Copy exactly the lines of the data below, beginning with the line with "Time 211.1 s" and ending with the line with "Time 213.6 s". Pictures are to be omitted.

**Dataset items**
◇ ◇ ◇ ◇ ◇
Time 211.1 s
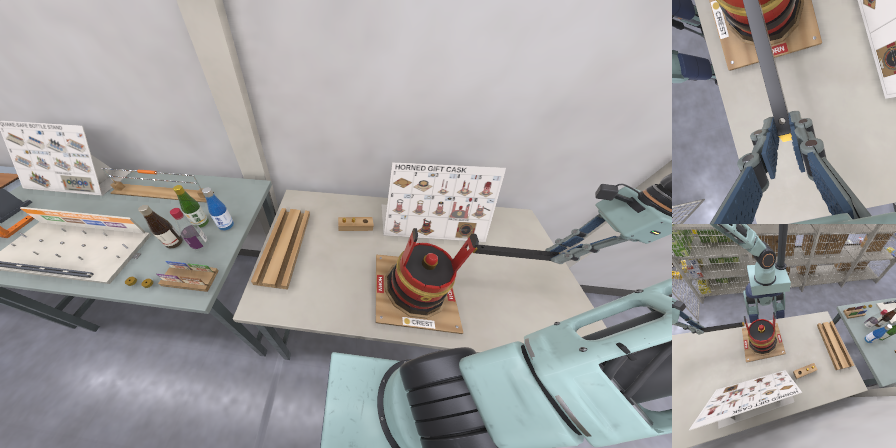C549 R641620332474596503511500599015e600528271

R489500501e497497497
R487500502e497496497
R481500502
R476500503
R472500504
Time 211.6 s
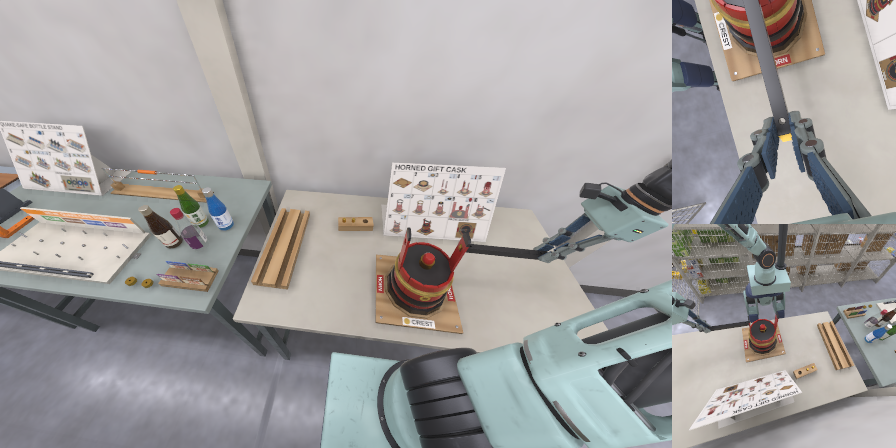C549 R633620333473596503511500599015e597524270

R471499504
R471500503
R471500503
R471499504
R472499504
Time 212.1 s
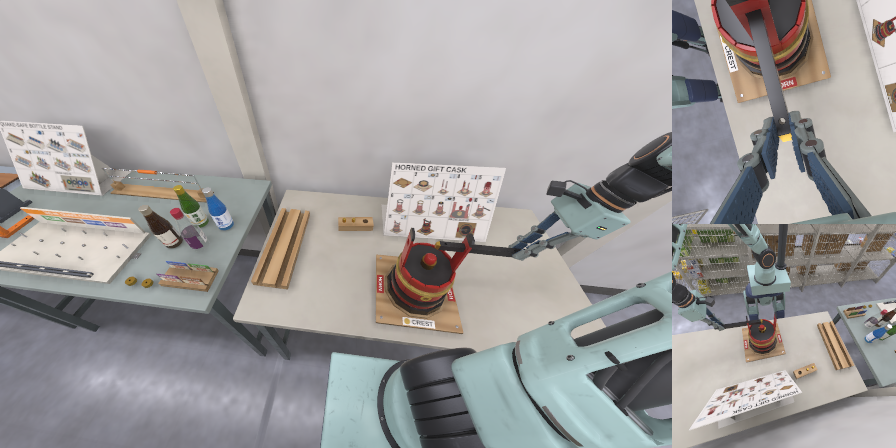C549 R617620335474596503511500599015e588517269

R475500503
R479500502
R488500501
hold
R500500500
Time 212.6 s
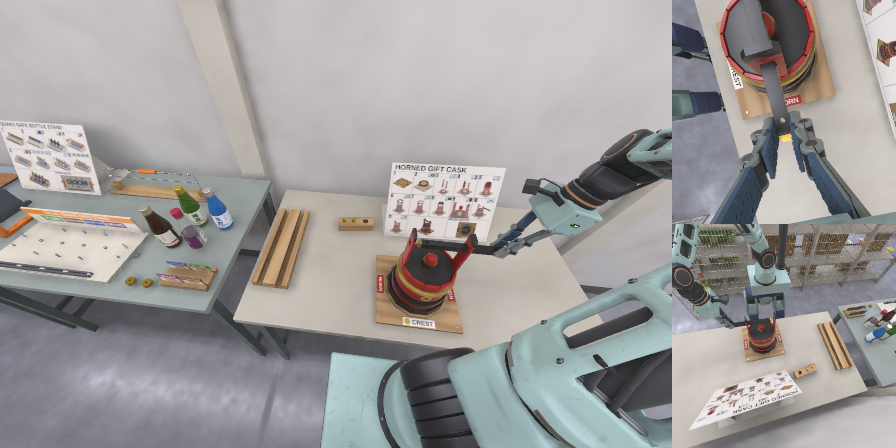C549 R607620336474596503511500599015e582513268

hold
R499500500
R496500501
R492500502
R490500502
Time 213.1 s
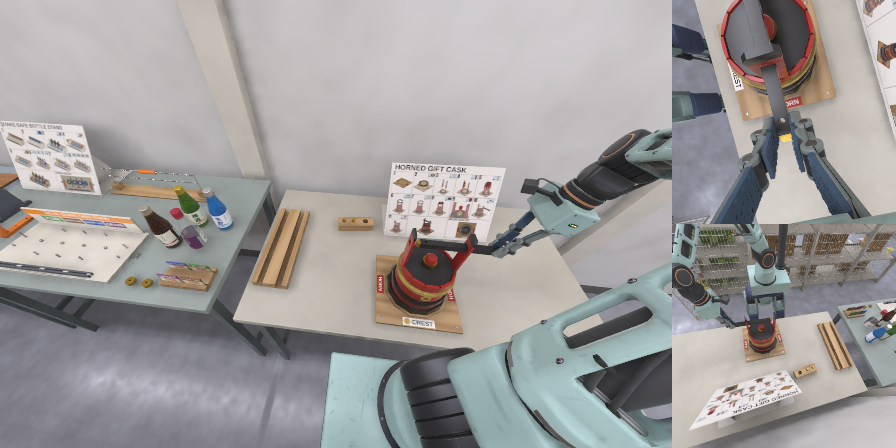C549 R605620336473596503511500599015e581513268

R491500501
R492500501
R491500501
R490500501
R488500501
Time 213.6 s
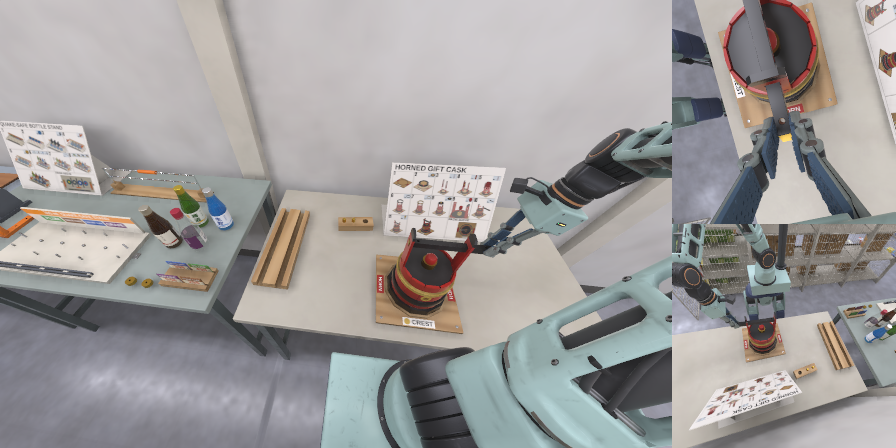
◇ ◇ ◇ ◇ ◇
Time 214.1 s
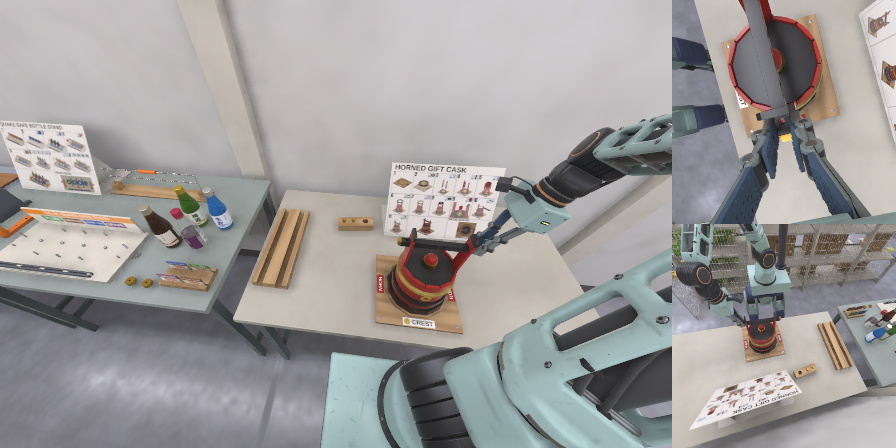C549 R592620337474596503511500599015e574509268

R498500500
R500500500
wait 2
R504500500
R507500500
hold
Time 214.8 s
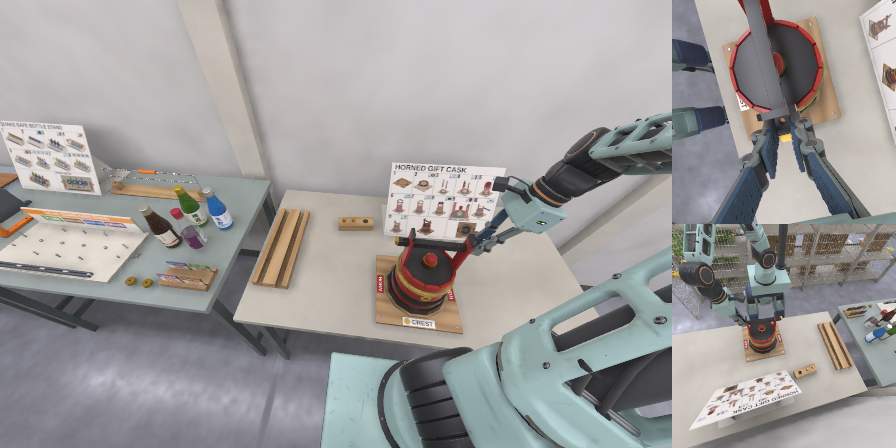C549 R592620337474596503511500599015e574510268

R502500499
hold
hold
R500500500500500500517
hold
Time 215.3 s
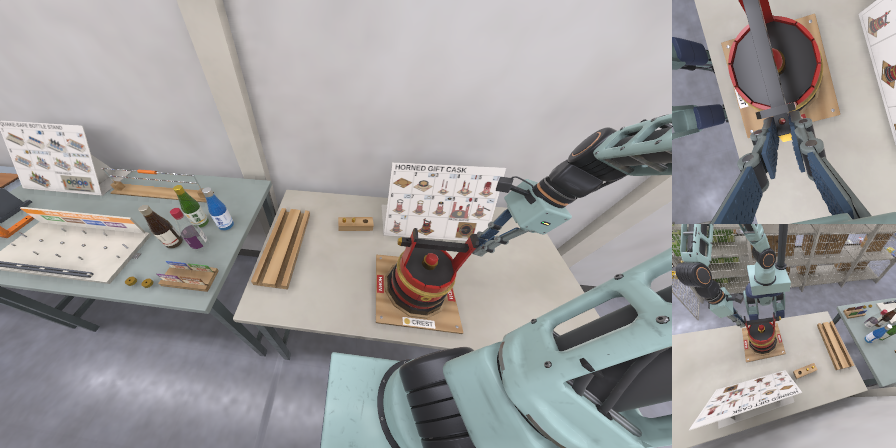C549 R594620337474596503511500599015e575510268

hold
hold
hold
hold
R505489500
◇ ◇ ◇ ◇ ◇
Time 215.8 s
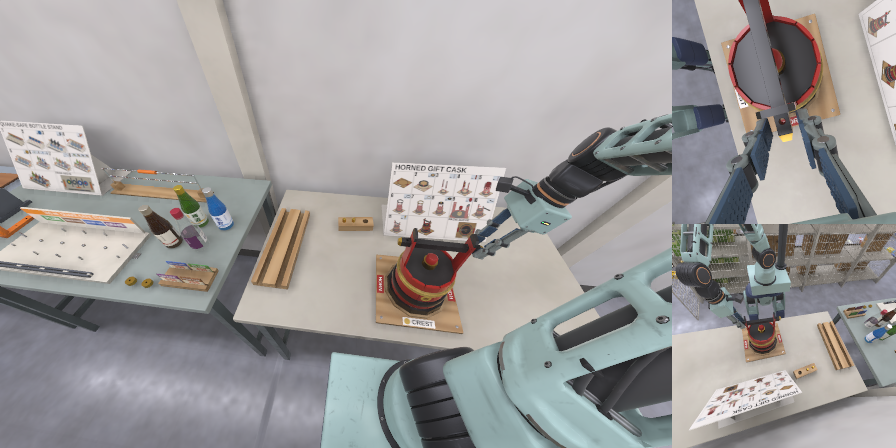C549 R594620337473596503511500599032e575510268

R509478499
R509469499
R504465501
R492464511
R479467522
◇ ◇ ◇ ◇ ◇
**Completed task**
Time 211.1 s
C549 R641620332474596503511500599015e600528271

R489500501e497497497
R487500502e497496497
R481500502
R476500503
R472500504
Time 211.6 s
C549 R633620333473596503511500599015e597524270

R471499504
R471500503
R471500503
R471499504
R472499504
Time 212.1 s
C549 R617620335474596503511500599015e588517269

R475500503
R479500502
R488500501
hold
R500500500
Time 212.6 s
C549 R607620336474596503511500599015e582513268

hold
R499500500
R496500501
R492500502
R490500502
Time 213.1 s
C549 R605620336473596503511500599015e581513268

R491500501
R492500501
R491500501
R490500501
R488500501
Time 213.6 s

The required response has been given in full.